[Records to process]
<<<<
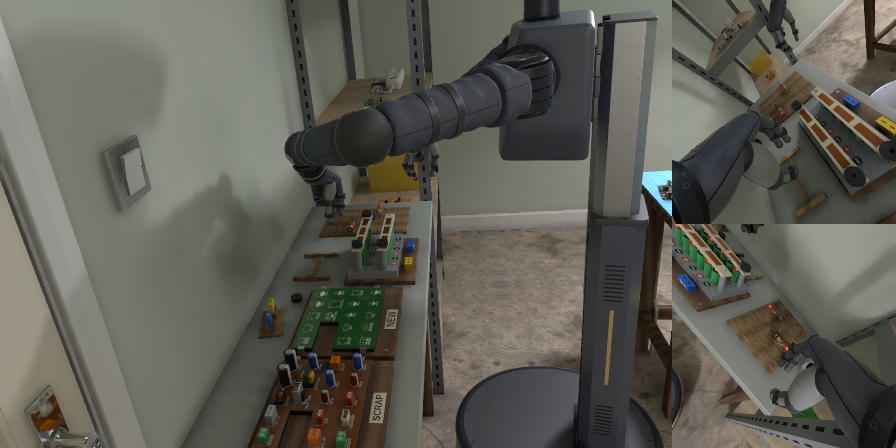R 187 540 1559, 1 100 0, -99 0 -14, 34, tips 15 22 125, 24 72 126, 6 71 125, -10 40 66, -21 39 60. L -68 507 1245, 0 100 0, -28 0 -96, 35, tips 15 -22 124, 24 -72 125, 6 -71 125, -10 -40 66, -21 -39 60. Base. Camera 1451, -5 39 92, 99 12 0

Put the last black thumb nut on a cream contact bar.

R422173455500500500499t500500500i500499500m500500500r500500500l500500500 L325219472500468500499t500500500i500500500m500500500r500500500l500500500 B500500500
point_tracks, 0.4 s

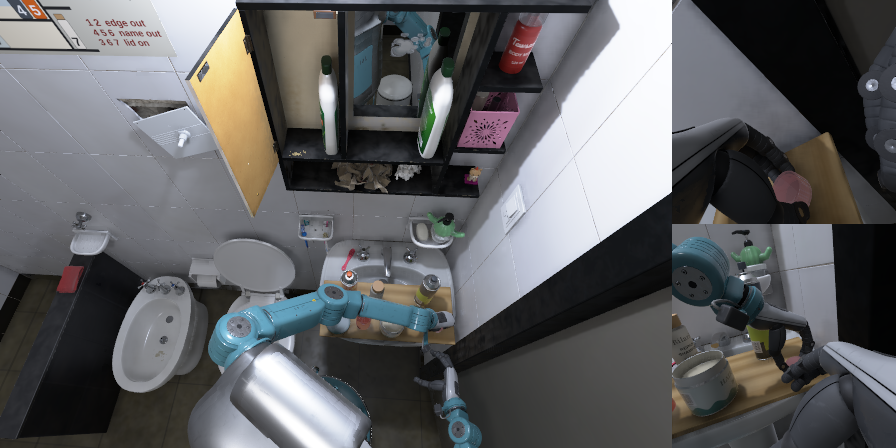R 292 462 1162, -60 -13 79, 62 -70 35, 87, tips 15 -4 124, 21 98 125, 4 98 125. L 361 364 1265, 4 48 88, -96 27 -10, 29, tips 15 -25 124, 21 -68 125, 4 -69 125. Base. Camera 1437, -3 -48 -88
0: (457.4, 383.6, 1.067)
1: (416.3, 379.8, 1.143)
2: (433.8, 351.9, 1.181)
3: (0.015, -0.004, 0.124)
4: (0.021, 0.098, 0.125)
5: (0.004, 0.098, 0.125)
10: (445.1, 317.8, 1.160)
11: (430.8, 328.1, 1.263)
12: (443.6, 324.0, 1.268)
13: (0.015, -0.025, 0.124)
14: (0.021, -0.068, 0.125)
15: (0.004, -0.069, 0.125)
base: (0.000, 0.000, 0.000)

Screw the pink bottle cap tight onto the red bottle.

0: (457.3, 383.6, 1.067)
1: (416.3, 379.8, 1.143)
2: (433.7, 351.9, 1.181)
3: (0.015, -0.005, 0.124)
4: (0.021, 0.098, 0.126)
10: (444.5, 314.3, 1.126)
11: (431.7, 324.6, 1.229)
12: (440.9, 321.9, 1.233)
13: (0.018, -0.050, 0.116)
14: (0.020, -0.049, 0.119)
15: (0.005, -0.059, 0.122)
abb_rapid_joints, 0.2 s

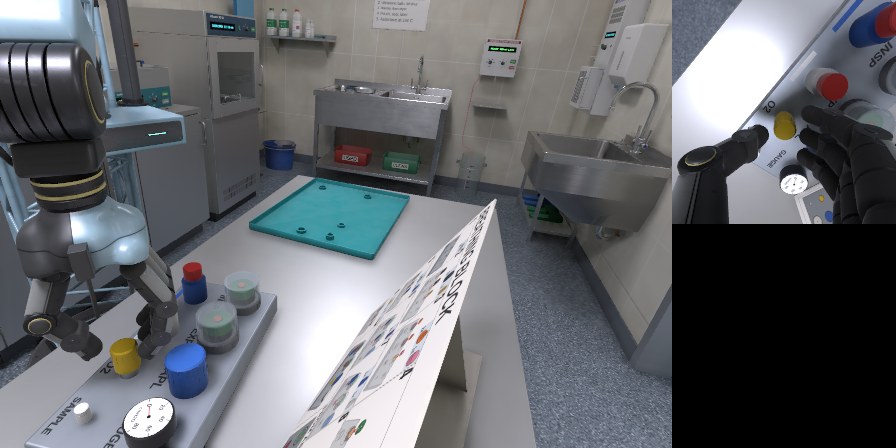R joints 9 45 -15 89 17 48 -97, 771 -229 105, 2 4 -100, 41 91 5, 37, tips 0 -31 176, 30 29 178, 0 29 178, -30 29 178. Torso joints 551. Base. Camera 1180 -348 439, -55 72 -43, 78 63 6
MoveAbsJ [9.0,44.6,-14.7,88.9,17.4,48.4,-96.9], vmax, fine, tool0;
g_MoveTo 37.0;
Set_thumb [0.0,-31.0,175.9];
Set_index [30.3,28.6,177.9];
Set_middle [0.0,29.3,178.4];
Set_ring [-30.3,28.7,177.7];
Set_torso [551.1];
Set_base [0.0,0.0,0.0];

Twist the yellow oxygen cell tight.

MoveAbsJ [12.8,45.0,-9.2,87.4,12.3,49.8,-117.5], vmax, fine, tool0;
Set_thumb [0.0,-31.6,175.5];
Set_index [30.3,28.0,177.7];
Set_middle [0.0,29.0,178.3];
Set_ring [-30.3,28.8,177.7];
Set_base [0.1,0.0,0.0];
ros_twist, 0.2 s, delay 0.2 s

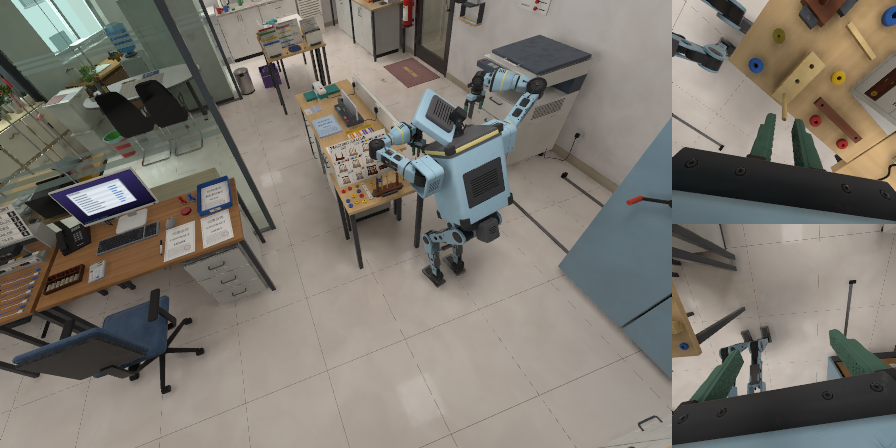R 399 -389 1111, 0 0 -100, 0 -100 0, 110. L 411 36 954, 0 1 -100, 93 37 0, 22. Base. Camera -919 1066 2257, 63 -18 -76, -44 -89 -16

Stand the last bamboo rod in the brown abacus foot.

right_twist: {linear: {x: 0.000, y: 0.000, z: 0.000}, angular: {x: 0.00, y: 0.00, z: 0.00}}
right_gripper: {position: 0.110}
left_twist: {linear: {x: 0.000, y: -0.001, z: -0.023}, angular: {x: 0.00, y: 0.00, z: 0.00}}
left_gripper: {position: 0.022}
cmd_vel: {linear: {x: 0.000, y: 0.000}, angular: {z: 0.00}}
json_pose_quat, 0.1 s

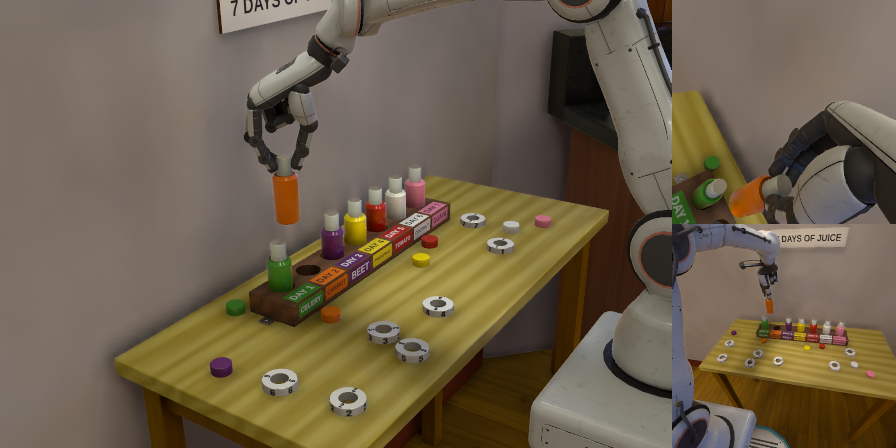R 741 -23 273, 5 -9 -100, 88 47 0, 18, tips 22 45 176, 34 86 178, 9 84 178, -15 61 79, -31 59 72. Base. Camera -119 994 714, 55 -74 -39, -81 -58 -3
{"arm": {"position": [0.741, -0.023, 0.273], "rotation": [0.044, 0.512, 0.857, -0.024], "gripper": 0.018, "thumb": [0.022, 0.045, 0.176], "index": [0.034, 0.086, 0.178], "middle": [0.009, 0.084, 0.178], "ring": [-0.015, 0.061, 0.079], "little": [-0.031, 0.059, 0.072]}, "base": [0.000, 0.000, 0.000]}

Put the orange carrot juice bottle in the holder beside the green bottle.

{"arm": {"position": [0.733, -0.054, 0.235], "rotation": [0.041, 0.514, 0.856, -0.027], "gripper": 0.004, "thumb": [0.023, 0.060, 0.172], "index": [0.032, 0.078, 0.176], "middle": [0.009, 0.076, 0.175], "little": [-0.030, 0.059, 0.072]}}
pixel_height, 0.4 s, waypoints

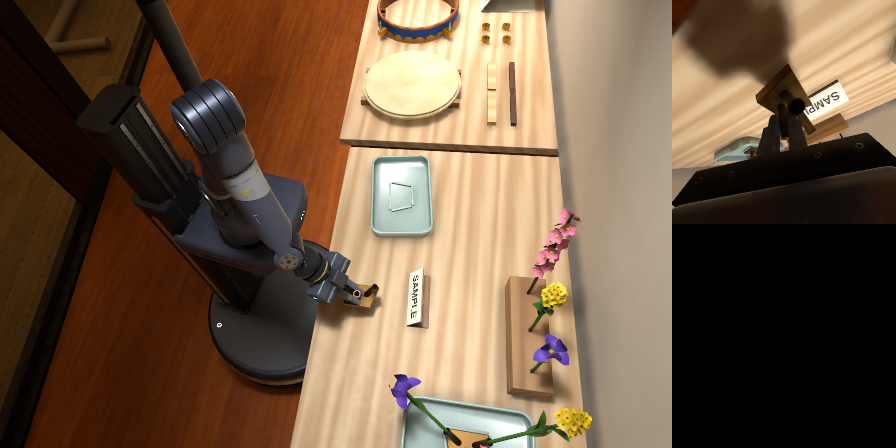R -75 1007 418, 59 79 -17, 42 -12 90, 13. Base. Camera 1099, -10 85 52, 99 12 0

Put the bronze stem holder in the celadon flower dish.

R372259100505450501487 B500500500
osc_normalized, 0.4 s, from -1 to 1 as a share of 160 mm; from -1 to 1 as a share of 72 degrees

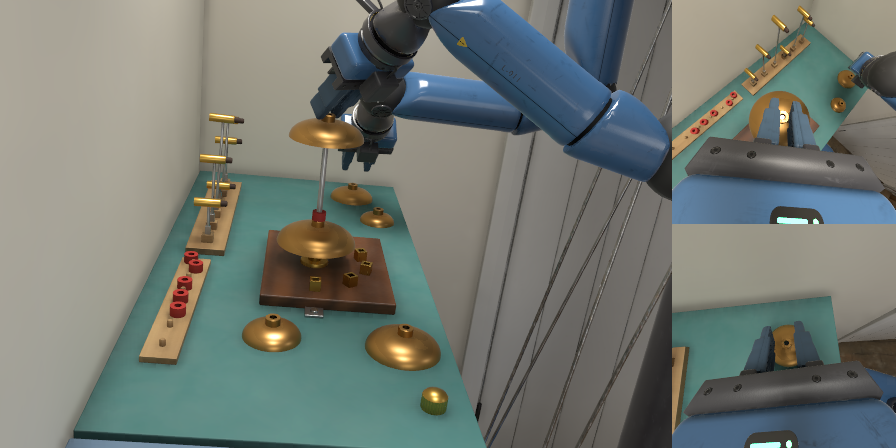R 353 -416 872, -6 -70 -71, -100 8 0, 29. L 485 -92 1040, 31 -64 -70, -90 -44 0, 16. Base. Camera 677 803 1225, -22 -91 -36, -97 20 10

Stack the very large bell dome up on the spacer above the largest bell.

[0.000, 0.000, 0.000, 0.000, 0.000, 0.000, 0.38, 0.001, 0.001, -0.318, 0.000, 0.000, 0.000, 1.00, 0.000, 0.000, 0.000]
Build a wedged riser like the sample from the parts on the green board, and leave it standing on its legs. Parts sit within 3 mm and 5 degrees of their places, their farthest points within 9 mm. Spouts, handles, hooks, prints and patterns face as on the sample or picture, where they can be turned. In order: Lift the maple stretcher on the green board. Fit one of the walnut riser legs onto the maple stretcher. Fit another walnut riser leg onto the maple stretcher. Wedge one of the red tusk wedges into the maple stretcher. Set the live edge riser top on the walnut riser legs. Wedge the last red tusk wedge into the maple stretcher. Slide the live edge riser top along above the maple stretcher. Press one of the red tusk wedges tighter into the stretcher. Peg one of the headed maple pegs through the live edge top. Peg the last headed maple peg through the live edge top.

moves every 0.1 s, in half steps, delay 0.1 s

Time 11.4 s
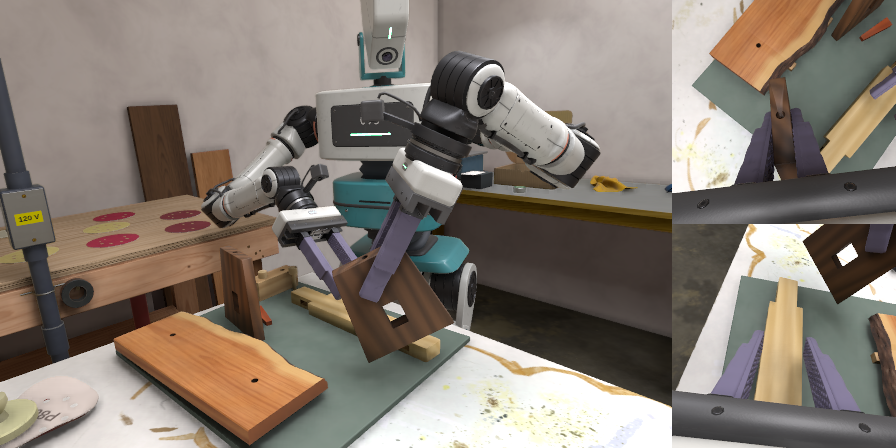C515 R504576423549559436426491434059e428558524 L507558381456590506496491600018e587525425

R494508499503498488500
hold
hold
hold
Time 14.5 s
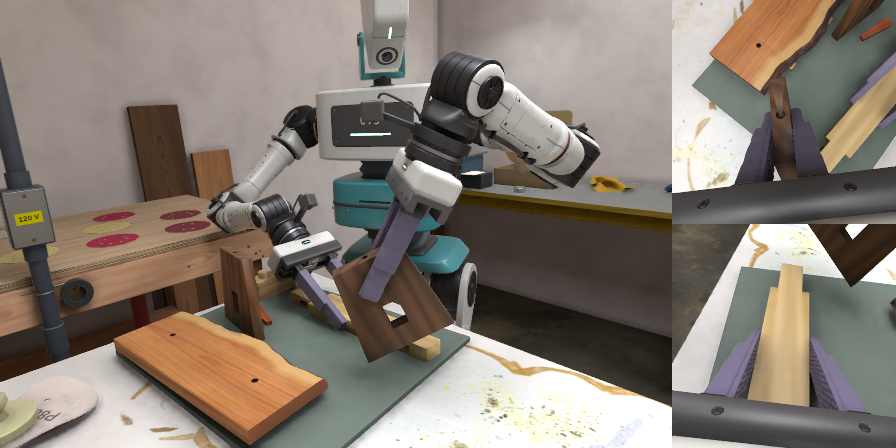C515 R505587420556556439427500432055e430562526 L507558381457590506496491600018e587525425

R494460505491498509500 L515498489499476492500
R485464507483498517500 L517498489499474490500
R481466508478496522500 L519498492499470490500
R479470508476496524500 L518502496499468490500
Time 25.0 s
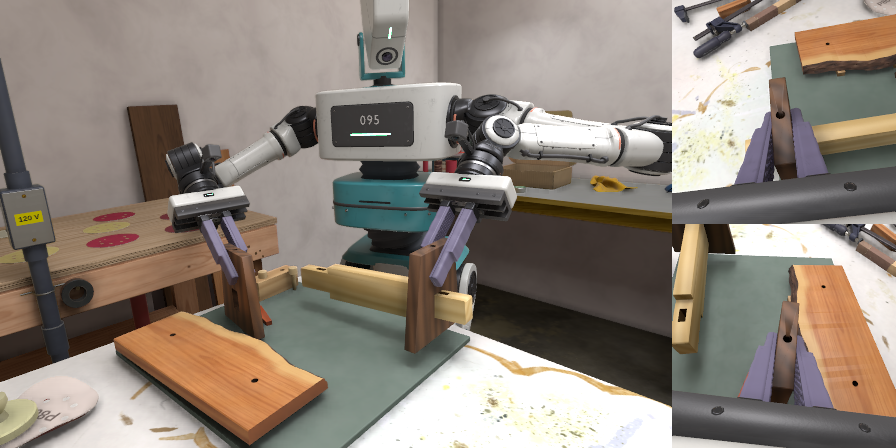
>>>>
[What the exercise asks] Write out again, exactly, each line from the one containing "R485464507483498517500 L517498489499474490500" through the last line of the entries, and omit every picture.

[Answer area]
R485464507483498517500 L517498489499474490500
R481466508478496522500 L519498492499470490500
R479470508476496524500 L518502496499468490500
Time 25.0 s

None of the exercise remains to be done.